Antônio  e Ruth lhe ganharam, inteiramente, o coração e o reconhecimento. Interessado em corresponder à afeição do inesperado benfeitor, seguiu Antonio,para presenciar o diálogo com Manoela.

- Como está, Manoela? - perguntou Antonio, abordando o automóvel pelo lado de fora,sem demonstrar qualquer intenção de entrar.

- Passei só para vê-lo. Estava preocupada.

- Precisa de alguma coisa?

- No momento não. Como disse só queria vê-lo, saber se está tudo bem.

- Obrigado, minha filha, pelo seu interesse Josias, que lhe conhecia a verdadeira intenção, agora que mudara de lado, na sua luta inglória, podia ver-lhe a hipocrisia e analisar-lhe a frieza emocional. Num primeiro momento, sentiu muita raiva, depois teve certa pena em ver aquela pobre moça caminhando por sendas tão enganosas e difíceis, cavando fundo poço sob os próprios pés. Agora, teria, de cuidar dela - pensou -, de modo que não faça mais qualquer mal, nem a Ruth e nem ao seu pai, seus benfeitores, que passaram a ser seus amigos.

- Está bem, Antonio. Sua filha está na loja?

- Não, está Num hospital, atendendo a pobre moça vizinha de nossa casa, que ficou mal,estando em processo de gestação. A pobrezinha não tem ninguém que cuide dela,pois,com apenas vinte e cinco anos, já é viúva e não tem pais. Manoela, irritada, não gostou da informação. Então a menina não se preocupou coma carta? Por que não veio presenciar o encontro? Não teria lido, ainda, a mensagem que lhe mandou? Não era possível. Que teria acontecido? Tinha certeza de que a encontraria por ali para certificar-se. Não podia crer que filha dedicada, como ela era, num momento desses, não estivesse presente.Relanceou os olhos, em todas as direções, procurando localizá-la em algum lugar furtivo, observando a cena. Mas não a viu, em lugar nenhum, irritou-se ainda mais.

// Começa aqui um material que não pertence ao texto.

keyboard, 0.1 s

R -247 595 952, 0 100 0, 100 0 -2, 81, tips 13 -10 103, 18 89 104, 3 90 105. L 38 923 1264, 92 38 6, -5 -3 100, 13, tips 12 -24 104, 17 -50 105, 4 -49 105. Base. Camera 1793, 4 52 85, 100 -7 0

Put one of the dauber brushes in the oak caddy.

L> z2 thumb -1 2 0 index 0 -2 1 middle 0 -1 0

- Que houve? Quer alguma coisa de Ruth?Por que pergunta por ela?

- por nada. Não quero nada com ela. Devo avisá-lo que, dentro de alguns dias,vou necessitar de mais dinheiro.

- Desculpe-me,Manoela, mas não conte comigo. Os negócios vão mal.

- Mal? Estava vendo, daqui, que a sua loja está formigando de gente.

- É verdade, não sei o que houve, mas, hoje, vai indo bem. No entanto, preciso de muito tempo para recuperar-me.

- Mas deve ter entrado com bom dinheiro para internar aquela moça desconhecida no hospital.

- Ora, Manoela, esse é um ato de fraternidade que, para atendê-la, venderia a própria roupa do corpo.

- Se para ajudar uma sirigaita dessas, que deve ter se engravidado em orgias,você vende a roupa do corpo, trate de vendê-la logo, para ajudar-me, se não vai ver o quanto lhe vai custar.Josias não aguentou. Deu-lhe tremendo tapa na cara, com tamanha carga de ódio,que suas mãos quase se materializaram.